Sunday, April 11, 2010

One day I'll be free.

Looking into that horses eyes I believed everything I have ever seen or read about talking horses. From C.S. Lewis, down to Mr. Ed. I believe she can see right through you on any given day. I admire her stature. The opposite of a beast.



Every morning I leave my dreams on my pillow. The bad & the good.

Sunday, March 28, 2010

Watch your step, clench your teeth.

Ever since the accident I've been having terrible dreams.
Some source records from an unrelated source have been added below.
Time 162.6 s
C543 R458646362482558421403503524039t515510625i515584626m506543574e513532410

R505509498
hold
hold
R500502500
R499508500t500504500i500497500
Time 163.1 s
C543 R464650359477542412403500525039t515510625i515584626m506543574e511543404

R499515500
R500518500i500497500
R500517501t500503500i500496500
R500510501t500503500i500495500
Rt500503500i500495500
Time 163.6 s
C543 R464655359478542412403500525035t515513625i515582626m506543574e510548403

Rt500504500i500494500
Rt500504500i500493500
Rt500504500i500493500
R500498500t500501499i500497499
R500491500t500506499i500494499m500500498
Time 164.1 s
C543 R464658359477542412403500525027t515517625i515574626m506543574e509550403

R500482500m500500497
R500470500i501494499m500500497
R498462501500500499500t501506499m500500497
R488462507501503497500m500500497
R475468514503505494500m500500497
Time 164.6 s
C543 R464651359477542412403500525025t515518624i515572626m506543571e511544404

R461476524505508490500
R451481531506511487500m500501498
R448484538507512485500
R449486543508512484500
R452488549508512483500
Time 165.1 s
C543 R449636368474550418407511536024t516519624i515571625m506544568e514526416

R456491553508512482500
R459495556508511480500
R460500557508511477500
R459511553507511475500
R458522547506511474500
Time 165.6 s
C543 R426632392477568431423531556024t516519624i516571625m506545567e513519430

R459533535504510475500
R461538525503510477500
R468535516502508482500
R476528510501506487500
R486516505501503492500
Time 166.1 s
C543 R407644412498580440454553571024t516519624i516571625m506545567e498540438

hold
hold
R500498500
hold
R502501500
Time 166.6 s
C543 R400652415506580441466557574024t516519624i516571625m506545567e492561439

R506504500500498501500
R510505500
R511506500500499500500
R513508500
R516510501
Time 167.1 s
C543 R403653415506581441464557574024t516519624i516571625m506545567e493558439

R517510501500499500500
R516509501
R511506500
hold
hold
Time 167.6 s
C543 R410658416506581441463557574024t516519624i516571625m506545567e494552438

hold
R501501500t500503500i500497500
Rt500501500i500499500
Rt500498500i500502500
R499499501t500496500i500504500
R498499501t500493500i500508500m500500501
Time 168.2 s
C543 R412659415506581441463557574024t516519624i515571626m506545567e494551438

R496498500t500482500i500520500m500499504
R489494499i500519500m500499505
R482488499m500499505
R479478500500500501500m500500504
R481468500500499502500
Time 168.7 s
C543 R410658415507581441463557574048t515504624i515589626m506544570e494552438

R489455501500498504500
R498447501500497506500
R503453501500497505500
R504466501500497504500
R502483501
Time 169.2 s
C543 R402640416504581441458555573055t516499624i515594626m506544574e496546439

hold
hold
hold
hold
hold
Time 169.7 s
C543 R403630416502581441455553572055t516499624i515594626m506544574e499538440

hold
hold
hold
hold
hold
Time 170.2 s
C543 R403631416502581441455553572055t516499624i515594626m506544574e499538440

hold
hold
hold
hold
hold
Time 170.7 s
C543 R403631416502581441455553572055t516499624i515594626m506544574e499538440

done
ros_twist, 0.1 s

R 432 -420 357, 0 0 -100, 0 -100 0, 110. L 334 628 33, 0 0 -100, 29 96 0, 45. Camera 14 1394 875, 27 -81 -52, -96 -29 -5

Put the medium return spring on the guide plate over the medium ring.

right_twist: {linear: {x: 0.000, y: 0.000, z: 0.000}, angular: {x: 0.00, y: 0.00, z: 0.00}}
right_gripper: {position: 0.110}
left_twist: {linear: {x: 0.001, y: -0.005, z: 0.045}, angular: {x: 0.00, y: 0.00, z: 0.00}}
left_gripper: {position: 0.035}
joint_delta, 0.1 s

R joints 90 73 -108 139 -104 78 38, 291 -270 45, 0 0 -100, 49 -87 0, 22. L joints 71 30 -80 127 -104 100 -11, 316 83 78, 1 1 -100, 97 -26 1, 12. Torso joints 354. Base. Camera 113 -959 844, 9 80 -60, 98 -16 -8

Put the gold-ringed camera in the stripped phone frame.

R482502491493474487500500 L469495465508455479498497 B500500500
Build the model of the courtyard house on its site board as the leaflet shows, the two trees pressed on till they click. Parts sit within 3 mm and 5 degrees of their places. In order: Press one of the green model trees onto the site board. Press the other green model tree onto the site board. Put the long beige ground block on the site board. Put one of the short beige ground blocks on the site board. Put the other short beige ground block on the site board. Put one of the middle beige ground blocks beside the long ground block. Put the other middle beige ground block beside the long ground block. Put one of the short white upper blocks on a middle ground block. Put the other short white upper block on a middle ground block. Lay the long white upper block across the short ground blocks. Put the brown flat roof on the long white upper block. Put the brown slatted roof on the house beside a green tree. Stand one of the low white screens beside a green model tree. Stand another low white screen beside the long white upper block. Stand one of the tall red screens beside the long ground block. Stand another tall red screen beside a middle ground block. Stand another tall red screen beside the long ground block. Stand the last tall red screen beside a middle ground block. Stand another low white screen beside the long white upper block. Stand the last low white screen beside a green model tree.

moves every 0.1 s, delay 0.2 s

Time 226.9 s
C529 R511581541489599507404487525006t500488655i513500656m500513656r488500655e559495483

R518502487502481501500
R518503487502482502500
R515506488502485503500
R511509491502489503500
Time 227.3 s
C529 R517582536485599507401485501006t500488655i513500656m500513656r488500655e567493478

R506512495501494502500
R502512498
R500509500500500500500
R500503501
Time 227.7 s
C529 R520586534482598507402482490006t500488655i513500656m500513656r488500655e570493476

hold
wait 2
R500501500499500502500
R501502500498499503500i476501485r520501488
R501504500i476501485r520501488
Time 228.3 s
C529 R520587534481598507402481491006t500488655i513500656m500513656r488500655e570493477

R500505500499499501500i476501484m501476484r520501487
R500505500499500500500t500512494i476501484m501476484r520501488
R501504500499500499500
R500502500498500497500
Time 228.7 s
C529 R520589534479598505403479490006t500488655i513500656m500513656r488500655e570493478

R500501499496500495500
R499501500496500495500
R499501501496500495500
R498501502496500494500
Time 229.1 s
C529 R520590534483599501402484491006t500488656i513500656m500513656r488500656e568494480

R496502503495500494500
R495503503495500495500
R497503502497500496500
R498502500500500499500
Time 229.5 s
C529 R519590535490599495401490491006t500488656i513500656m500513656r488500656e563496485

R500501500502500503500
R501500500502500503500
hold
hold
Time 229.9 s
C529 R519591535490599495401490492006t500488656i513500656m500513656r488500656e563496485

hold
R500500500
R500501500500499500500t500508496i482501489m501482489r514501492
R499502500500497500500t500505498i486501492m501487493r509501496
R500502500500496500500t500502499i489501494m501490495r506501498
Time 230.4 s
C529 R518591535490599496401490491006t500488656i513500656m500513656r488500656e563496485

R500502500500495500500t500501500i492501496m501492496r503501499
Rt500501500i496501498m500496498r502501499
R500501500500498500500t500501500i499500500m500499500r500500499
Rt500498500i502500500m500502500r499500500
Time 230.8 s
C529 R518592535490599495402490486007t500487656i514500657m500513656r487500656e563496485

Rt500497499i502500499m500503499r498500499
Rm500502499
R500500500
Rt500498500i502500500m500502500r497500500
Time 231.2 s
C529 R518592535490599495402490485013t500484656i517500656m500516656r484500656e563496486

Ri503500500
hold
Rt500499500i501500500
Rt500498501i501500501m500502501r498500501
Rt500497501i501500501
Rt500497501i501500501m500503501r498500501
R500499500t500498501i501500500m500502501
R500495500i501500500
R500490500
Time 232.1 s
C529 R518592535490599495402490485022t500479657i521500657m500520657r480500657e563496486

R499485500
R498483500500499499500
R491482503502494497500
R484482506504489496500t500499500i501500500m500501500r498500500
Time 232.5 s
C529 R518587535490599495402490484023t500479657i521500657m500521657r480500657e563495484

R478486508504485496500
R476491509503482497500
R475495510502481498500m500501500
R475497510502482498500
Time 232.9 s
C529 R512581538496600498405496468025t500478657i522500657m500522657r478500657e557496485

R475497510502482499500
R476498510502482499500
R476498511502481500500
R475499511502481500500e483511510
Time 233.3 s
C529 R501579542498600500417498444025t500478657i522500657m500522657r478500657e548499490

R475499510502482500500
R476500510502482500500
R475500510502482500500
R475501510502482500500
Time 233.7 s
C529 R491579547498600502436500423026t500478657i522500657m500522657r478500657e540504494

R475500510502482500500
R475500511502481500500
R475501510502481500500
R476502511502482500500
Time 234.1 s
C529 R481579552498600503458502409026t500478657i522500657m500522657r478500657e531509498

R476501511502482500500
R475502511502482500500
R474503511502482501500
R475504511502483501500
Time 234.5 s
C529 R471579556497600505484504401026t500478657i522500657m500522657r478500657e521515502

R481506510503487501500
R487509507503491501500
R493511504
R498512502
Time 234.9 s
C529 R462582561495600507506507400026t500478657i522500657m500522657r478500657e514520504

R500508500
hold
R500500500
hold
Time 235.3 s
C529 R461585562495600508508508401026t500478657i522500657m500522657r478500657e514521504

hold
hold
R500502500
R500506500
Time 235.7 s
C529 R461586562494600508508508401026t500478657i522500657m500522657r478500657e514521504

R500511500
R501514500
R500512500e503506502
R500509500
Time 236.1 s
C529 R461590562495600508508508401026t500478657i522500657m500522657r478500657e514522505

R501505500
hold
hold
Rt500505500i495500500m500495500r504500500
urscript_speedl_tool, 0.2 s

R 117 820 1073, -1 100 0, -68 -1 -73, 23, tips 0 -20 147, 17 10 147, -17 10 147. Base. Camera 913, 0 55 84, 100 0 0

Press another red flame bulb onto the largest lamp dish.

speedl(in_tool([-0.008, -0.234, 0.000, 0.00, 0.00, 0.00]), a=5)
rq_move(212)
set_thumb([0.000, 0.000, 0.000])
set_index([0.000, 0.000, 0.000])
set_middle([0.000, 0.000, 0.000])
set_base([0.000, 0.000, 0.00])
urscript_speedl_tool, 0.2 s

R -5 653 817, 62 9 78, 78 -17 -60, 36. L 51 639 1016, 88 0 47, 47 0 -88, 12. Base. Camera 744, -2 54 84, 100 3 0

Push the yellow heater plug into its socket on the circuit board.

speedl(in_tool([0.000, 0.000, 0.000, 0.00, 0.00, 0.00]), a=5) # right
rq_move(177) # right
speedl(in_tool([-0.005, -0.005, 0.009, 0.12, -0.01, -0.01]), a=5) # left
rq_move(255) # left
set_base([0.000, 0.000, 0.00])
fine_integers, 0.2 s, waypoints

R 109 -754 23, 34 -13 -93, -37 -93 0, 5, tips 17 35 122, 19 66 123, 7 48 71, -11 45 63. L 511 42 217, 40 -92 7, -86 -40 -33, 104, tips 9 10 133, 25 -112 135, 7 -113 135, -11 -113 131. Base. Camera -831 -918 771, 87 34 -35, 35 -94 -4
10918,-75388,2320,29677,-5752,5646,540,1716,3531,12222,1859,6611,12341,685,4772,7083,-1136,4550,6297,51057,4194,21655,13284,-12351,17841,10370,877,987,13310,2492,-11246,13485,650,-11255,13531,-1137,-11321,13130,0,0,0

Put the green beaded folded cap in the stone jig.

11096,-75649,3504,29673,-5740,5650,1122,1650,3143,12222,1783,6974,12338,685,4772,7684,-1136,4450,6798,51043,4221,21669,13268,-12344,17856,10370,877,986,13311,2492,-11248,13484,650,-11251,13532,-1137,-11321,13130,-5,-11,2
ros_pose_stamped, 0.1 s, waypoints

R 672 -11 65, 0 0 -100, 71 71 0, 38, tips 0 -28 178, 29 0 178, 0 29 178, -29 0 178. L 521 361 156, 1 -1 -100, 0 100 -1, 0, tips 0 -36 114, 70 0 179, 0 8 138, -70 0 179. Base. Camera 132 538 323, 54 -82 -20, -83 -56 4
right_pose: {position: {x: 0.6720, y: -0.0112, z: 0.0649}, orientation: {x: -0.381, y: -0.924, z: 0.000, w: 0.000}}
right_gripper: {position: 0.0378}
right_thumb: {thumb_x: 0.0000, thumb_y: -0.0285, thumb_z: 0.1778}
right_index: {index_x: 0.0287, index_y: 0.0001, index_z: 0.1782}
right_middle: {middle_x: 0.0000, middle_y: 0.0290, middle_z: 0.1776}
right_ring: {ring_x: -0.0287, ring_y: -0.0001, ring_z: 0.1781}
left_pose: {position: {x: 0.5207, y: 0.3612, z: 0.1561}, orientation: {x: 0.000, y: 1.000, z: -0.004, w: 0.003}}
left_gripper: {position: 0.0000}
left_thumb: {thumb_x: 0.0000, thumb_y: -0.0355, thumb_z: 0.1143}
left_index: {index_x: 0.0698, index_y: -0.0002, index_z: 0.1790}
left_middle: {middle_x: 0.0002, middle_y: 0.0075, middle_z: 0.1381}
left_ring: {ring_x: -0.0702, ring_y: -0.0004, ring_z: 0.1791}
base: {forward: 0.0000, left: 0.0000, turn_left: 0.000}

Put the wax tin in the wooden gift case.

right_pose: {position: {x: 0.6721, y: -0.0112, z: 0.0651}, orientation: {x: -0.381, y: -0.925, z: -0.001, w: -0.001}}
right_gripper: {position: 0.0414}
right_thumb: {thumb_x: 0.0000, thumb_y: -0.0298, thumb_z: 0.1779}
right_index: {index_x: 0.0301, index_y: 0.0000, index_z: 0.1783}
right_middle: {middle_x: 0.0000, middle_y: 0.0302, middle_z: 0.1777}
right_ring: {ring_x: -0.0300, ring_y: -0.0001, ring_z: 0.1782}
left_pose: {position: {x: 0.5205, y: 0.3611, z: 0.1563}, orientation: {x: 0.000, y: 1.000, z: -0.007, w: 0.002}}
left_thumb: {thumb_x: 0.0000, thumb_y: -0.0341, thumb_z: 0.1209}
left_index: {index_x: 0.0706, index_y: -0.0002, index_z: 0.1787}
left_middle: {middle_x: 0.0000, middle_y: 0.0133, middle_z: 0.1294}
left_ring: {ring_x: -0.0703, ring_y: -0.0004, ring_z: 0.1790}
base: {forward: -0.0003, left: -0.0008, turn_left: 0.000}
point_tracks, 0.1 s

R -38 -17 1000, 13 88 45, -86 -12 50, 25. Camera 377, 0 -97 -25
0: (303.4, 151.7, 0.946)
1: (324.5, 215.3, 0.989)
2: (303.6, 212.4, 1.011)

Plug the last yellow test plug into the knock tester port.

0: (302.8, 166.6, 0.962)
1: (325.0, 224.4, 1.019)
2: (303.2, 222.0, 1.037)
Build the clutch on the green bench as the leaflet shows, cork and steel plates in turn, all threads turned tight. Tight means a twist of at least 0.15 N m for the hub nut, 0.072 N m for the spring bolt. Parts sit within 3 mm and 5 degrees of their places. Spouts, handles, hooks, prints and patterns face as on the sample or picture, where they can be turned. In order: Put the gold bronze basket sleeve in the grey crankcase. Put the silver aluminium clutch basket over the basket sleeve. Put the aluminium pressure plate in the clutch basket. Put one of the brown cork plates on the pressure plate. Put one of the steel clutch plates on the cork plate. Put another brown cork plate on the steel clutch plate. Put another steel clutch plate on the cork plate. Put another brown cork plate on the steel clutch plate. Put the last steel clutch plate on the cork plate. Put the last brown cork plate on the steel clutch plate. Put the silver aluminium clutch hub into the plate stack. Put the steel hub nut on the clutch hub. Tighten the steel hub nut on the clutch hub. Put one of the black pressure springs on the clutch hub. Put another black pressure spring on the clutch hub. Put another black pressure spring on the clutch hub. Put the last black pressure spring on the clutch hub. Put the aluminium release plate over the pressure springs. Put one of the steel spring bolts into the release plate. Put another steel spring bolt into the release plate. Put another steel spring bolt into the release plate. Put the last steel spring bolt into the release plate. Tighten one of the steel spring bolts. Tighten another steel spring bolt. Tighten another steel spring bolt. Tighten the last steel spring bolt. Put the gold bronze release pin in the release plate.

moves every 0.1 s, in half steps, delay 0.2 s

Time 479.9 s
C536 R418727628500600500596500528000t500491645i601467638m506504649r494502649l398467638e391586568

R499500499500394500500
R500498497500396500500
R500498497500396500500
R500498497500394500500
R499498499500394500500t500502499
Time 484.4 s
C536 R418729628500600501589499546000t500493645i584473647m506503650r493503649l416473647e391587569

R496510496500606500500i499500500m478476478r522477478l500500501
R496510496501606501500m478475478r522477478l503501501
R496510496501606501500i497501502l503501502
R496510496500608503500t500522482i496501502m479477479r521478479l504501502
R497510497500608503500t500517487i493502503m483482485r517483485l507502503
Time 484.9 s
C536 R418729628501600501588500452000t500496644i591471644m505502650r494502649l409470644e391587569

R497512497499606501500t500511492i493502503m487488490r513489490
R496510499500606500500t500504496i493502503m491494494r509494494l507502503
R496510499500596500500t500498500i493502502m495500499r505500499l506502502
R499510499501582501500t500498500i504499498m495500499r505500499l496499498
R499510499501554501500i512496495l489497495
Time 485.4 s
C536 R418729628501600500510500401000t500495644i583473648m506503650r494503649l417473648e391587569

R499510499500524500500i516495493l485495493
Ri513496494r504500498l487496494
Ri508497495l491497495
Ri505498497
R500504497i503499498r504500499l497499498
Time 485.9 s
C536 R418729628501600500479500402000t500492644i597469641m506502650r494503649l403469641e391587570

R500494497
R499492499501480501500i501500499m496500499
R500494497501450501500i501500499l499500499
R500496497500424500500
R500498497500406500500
I can't open my mouth, my teeth clench, I have no control over this. My teeth grind back and forth & sometimes they break. & I keep them. I try to pry my mouth open with my hands & it helps sometimes. When my teeth are in my hands they have little black holes. I suppose those are cavities. I've never had one before, & this scares me. I've been putting off going to the dentist since the dreams have started. I'm afraid it's all true. I'm afraid I really have started grinding my teeth, & maybe there are black holes where I can't see it.

& maybe that's the same with life. Big black holes everywhere, that you can't see, sucking people up & away & they'll never see the light of day, again.



I woke up one evening & yelled "I'm dying, I'm dying! Do you see it?! I feel it!" & he said "Such a wild bird! You can't be dying with all of that life in you." & that's when a tears started streaming. & who knew that wild birds could cry.

Monday, March 15, 2010

My Little World.

I come home everyday & unload pockets full of colorful scrap post-its. They're filled with things that make my mind sad. Sometimes I crumble them into little balls and leave them places. Little worry gardens that go unnoticed. My neck is sore because I'm failing to see all the sides.

I'll wash my hair over a sink, so I can watch closely when the hidden worries flow down the drain.

Someone pointed to a picture & said "This looks just like you!" It was a picture of a fawn. Could they see my insides?

Thursday, March 11, 2010

To thine ownself be true.

Everyday there are moments in my life that I consider safe moments, and unsafe moments. Today felt like a lot of unsafe moments. I just wanted to be home cocooned in my blanket. I slept in front of an open window last night. I woke up with the air on my face & it smelled like it was going to rain. I was safe. I had to force myself to get ready for work & once there I generally felt like I was in the way of all humanity. I was unsafe. I did ligthen up after a few hours & began to relax after I kept getting several compliments from customers & staff. I am home safe now, & will wrap myself in a blanket cocoon & nap. Maybe I'll become a butterfly. I really wish I could be that kid again, the one that dressed up like a koala bear everywhere she went. I guess since I can't, I'll just go to a punk rock show later.



I read in a book today that after you die your body becomes significantly lighter than it used to be. It said that that is the soul leaving your body. I think my soul may be pretty heavy.

Monday, March 8, 2010

Boyfriend.


He was at my door step with a handful of flowers all tied in a pretty bow. "I told the lady to make me something beautiful, & if she could add as much yellow as possible." & that's how it all started again. Head in the clouds. Sunglasses that make everything look like a faded polaroid. The pretty boys of the world will be let down today, I will no longer be looking their way.

Yellow light. Yellow light. Yellow light. Pink light. I just wanted to get home as fast as I could. & now I'm here.

Wednesday, March 3, 2010

Don't leave it lying.


Walking on tip-toes, always spilling my milk. Trying not to cry over it. Everything is tip-top when you write it in yellow ink. Although somedays it's hard to get up when your stomach is heavy with rocks. Wore all my shoes out trying to follow the right path. Pale, paler, & paler. Dark, darker, circles. Nothing is heavier than compassion. But this is about letting go.